The division into the areas is a combined decision taking into account "real" (wall clock) and "user" (summed time of all threads) time (from the time command). "Wall clock" (real) time is the time one needs to wait till the job is finished, "Summed thread time" (user) is the sum of the times that all individual threads needed, it should be roughly user = numtreads x real. For parallel programs, one can expect that "user" time of the parallel run is larger than for the sequential, due to communication overhead, if it is smaller, that probably means the individual threads could make better use of cache.

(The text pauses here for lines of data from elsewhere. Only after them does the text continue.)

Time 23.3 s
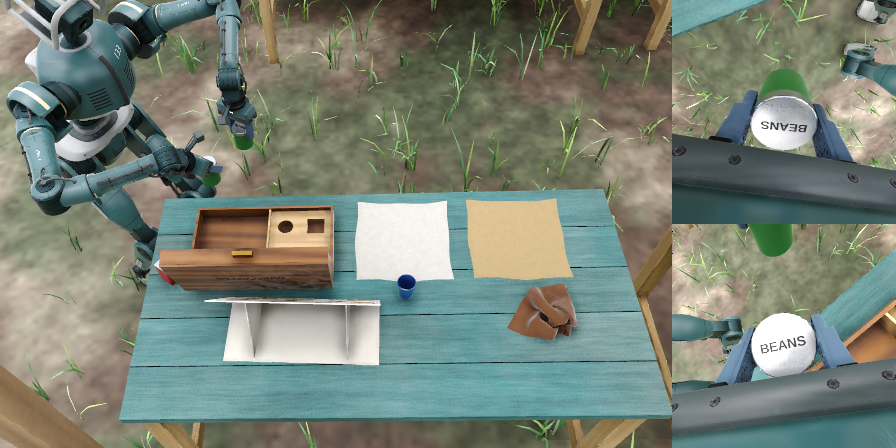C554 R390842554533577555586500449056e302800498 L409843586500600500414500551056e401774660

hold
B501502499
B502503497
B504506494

area | why | explanation | when to use |
---|---|---|---|
sweet spot | minimal "user" time | = minimal heat production, optimal use of resources | regular use |
good range | linear speedup for "real", with constant or slightly increasing "user" | approaching deadline | |
OK range | slightly less than linear speedup for "real", and slightly increasing "user" | pushing hard to make a deadline | |
avoid | ascending slope in the diagram for "real" and "user" | one actually needs to wait longer compared to the case with fewer cores | NEVER |
Recommended in this case would be to request 8 threads -n 8 --ntasks-per-node 8
but use srun -n 4
, or use --cpus-per-task=2
. OpenFOAM does not seem to benefit from hyperthreading .
An array (parameter sweep) job#
#!/bin/bash
#SBATCH --job-name=array-parameter-scan ### job name
#SBATCH --output=arrayjob ### output file
#SBATCH --ntasks=10 ### number of cores
#SBATCH --array=13-1800 ### array tasks for parameter sweep
## run job
./myarrayjob $SLURM_ARRAY_TASK_ID
A GPU job#
The GPU scripts can be run only on amp.
The following script reserves 1 gpu (Nvidia A100), uses gpu partition and has time limit 0f 10 minutes.
#!/bin/bash
#SBATCH --job-name=uses-gpu ### job name
#SBATCH -p gpu ### use gpu
#SBATCH --gres=gpu:A100:1 ### specifying the GPU type
#SBATCH -t 00:10:00 ### time limit
./mygpujob
This script reserves 4 gpu without specifying the GPU type.
#!/bin/bash
#SBATCH --job-name=uses-gpu ### job name
#SBATCH -p gpu ### use gpu
#SBATCH --gres=gpu:4 ### number of gpu
#SBATCH -t 00:10:00 ### time limit
./mygpujob
A job using the scratch partition (sequential or OpenMP parallel)#
The following script creates a directory on the scratch partition of the node (fast local storage, that does not require network), runs the job, and copies the output files back into the permanent home-directory once the job is completed.
#!/bin/bash -l
#SBATCH -N 1 ### job name
#SBATCH -t 00:10:00 ### time limit
#SBATCH -J using-scratch ### job name
## creates scratch directory, copy files from working directory to scratch directory, goes to scratch directory
mkdir /state/partition1/scratch-%x-%A
cp -r $SLURM_SUBMIT_DIR/* /state/partition1/scratch-%x-%A/
cd /state/partition1/scratch-%x-%A/
## run job
myjob
## copy files from scratch directory to working directory and remove scratch directory
cp -r /state/partition1/scratch-%x-%A/* $SLURM_SUBMIT_DIR/
rm -rf /state/partition1/scratch-%x-%A
Please note that the scratch is not shared between nodes, so parallel MPI jobs that span multiple nodes cannot access each other's scratch files.